Peggy Voss writes ...
I remained at school until I was 14 years old, in 1942. On leaving school my first job was in the Chain Library in Dorchester where I worked for 6 months and earned ten shillings a week.
This was in the days of rationing, during the war, and I remember that a person was given a meat ration of 8d per week which would buy one chop. Families could pool their 8d meat rations and were then able to buy a joint once a week.
I remember that, if people had not come into town to collect their meat, then on Saturdays we would take their orders down to the Council Yard to catch Mr Pitcher's bus. The meat was wrapped up in brown paper and tied with string and an address was written on every parcel. The cost of delivery was 4d and Mr Pitcher delivered in the Litton Cheney and Long Bredy area. Mr Pitcher's bus was the only means of transport for people living out of town in those days - people didn't have cars.
With the closing of the butcher's in Durngate Street I moved on to work at James Foot in South Street and was employed there for 5 years. In January and February each year we used to bag up seeds from broad beans and peas. We had two sacks and would measure out the seeds using pint and half-pint pots as measures.

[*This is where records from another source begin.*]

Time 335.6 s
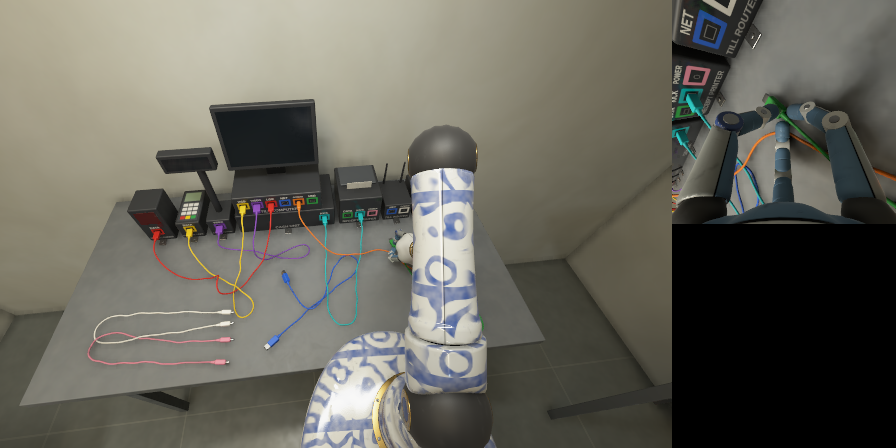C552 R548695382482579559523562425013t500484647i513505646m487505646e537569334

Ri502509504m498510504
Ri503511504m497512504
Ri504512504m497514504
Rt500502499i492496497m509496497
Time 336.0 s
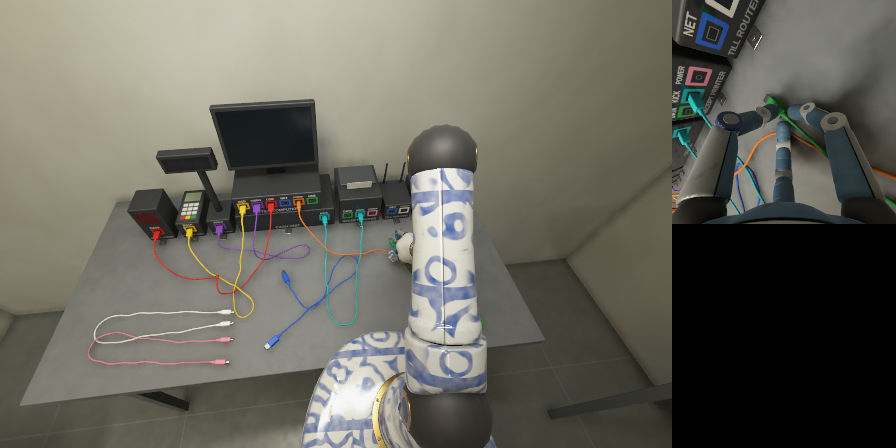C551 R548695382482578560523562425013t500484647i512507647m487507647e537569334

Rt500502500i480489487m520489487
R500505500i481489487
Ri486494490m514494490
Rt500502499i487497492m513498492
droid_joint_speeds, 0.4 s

In 1955 I felt it was time to do something different and I went to work for Dorset Farmers in High East Street. Again I was employed in the AccountsvDepartment writing in hand ledgers. Then accounting machines started coming in and in 1961, with a new Managing Director, the business changed its name to South Western Farmers.

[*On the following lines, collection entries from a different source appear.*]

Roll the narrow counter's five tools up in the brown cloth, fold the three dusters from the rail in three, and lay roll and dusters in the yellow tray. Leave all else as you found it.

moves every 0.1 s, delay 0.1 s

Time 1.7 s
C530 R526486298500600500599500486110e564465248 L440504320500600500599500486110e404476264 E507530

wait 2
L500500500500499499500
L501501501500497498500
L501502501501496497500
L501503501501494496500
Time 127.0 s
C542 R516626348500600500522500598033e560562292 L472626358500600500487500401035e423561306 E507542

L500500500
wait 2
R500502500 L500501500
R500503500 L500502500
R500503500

On one of my birthdays - I was in my 30s by now - I came into work to find a box in my desk drawer. Inside I found a hearing aid, some foundation cream, shoe dye (to blacken my hair) and a bath cube (to cure fallen arches). Everyone thought this was a great joke and I hadto laugh myself.
I stayed in this post for 15 years and then I applied for the receptionist's job, was successful, and remained in this job for about 6years. All in all I worked for South Western Farmers for 29 years. The picture on the right show the girls from the Accounts Department in the 1960's.